In effect, SB 833 requires insurers that use ESG-related factors in their underwriting process to be able to link such factors to an ordinary insurance purpose, such as the rate of claims by similarly situated policyholders or an actuarial forecast of losses for similarly situated policyholders. To the extent an insurer can demonstrate the former, it should be positioned to mitigate any potential impact of SB 833 on its operations. However, regardless of whether laws such as SB 833 actually require insurance companies to change their current underwriting practices, as a consequence of the existence of such laws and pressure from the anti-ESG movement more broadly, we may see insurance companies change or re-evaluate their utilization of ESG-related factors in their underwriting approach, particularly as it relates to certain industries such as the fossil fuel industry.
Proactive Steps Insurers Can Take to Mitigate the Impact of SB 833
Consequently, while in-house legal departments at insurance companies are well versed in state insurance laws and regulations, new legislation such as SB 833 will necessitate greater oversight by legal and compliance departments. While the extent to which regulators such as the TDI will leverage newly passed laws like SB 833 to bring enforcement actions remains to be seen, insurers should nonetheless be on notice and carefully scrutinize any underwriting guidelines or policy exclusions for certain industries in which they refuse to provide insurance to or adjust policyholders’ premiums for having or not having ESG-related programs.
As a first step, in-house legal and compliance departments should ensure that all of their underwriting team’s premium- and coverage-related decisions are substantiated using sound actuarial principles or are reasonably related to expected loss experience as the basis of their coverage or premium decision making. While it may be tempting to consider the external pressures, such as the reactions by stakeholders in underwriting a particular company in a particularly disfavored industry, insurers can protect themselves against liability by connecting any premium decision impacted by an ESG-related factor with an established evidentiary-based risk mitigation strategy.

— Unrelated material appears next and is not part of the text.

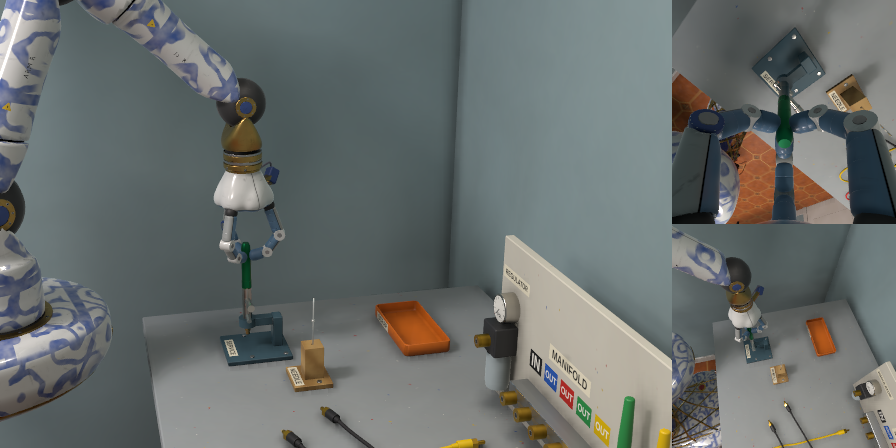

For example, in the context of evaluating a policyholder’s climate governance practices for purposes of making a coverage or premium decision, in-house legal and compliance departments should work with their underwriting team to appropriately document the established correlation between strong climate governance profiles and reduced claims. Establishing a link between the relevant ESG-related consideration and financial loss via the increased likelihood of a potential claim is critical to rebutting any accusation that the insurance company is considering ESG-related factors above actuarial considerations or expected loss experience.
Legal and compliance departments play a critical role in analyzing enterprise risk management requirements and ensuring compliance with applicable laws. Accordingly, monitoring and ensuring that an insurer’s underwriting process is compliant with emerging state regulatory requirements should be a focus for in-house counsel and other legal professionals. Insurance companies that empower legal departments to play an active role in monitoring and then instituting compliance procedures will be in the best position to mitigate the risk of divergent state laws going forward.
Heather Palmer is a partner in the Houston office of Sidley Austin LLP. Andrew Holland is a partner in the New York office and Evan Grosch is an associate in the Houston office of the firm.